# Thread: Finding the eigenvector

1. ## Finding the eigenvector

Given a specific Eigenvalue $\lambda$, how do I find an eigenvector of a Matrix $A$?

Specifically, if $\lambda = 4$ and $A =$ $\left[\begin{array}{rrr}3&0&-1\\2&3&1\\-3&4&5\end{array}\right]$

By the way, is there a way to make my Matrix look a little neater/lined up?

2. If $\begin{pmatrix}x\\y\\z\end{pmatrix}$ is an eigenvector, then $\left(\begin{array}{rrr}3&0&-1\\2&3&1\\-3&4&5\end{array}\right)\begin{pmatrix}x\\y\\z\end{ pmatrix}\ =\ \lambda\begin{pmatrix}x\\y\\z\end{pmatrix}\ =\ 4\begin{pmatrix}x\\y\\z\end{pmatrix}.$

There will be infinitely many eigenvectors corresponding the the eigenvalue 4, so just pick one of them.

Originally Posted by Nerdfighter
By the way, is there a way to make my Matrix look a little neater/lined up?
Instead of centre-aligning them, right-align them (as I have done).

3. How Do I pick one?

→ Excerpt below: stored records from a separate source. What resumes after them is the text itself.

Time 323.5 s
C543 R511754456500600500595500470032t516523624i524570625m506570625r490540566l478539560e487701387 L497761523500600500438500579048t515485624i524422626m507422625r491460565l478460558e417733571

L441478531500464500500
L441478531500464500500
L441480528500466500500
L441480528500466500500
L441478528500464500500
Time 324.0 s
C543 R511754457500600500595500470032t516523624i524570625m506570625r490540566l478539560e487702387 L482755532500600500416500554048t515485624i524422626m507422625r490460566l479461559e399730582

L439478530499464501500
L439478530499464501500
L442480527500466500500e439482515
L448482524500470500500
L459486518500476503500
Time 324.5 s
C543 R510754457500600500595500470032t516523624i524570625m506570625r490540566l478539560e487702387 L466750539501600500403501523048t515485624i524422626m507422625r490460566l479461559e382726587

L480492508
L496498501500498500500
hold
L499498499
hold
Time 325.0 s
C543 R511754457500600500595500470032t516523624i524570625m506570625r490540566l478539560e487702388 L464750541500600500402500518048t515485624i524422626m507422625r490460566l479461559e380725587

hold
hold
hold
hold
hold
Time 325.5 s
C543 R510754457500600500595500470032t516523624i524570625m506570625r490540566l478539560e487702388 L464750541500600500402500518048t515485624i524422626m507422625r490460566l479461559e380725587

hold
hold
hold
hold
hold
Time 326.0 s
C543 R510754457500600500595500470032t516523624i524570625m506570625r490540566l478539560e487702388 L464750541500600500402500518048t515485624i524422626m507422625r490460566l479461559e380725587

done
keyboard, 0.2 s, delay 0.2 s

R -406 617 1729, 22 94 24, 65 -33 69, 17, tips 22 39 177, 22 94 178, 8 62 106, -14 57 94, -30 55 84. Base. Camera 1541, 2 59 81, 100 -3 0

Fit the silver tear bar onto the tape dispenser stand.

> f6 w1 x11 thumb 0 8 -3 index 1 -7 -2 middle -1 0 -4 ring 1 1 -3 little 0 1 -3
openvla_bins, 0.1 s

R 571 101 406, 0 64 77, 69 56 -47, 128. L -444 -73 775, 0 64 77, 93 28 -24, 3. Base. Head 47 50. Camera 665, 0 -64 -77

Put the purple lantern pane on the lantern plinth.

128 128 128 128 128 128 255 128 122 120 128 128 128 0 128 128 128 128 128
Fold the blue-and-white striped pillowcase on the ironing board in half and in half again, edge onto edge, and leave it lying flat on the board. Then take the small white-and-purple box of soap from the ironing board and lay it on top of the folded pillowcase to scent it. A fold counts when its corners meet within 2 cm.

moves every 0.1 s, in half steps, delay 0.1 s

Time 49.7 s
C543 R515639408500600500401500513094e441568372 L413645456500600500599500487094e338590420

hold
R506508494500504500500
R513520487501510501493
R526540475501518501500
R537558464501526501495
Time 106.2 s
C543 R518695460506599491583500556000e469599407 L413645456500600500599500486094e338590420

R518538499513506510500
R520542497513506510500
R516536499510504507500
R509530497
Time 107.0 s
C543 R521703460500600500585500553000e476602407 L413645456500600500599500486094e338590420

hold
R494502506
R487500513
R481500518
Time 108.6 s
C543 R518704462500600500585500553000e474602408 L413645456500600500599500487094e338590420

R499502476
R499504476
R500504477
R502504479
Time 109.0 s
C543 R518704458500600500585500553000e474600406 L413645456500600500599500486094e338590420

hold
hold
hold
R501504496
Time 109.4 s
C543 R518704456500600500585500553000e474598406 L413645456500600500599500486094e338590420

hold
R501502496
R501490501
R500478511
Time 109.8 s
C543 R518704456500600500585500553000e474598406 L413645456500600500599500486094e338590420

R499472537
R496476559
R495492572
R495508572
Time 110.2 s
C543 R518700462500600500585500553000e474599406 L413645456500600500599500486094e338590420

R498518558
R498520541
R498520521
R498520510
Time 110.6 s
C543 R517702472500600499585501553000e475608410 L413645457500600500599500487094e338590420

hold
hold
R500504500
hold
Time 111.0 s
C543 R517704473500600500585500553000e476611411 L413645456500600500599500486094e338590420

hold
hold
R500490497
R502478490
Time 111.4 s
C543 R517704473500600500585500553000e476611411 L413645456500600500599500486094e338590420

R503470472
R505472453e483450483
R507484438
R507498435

I obviously can't pick any numbers for x, y, and z.

4. I did not say pick any numbers for $x,y,z.$ Pick $x,y,z$ so that they satisfy the eigenvalue equation.

5. Originally Posted by TheAbstractionist
I did not say pick any numbers for $x,y,z.$ Pick $x,y,z$ so that they satisfy the eigenvalue equation.
What is a good method to find $x,y,z$ such that $x,y,z$ satisfies the eigenvalue equation?

Could I simply pick the zero vector to be an eigenvector?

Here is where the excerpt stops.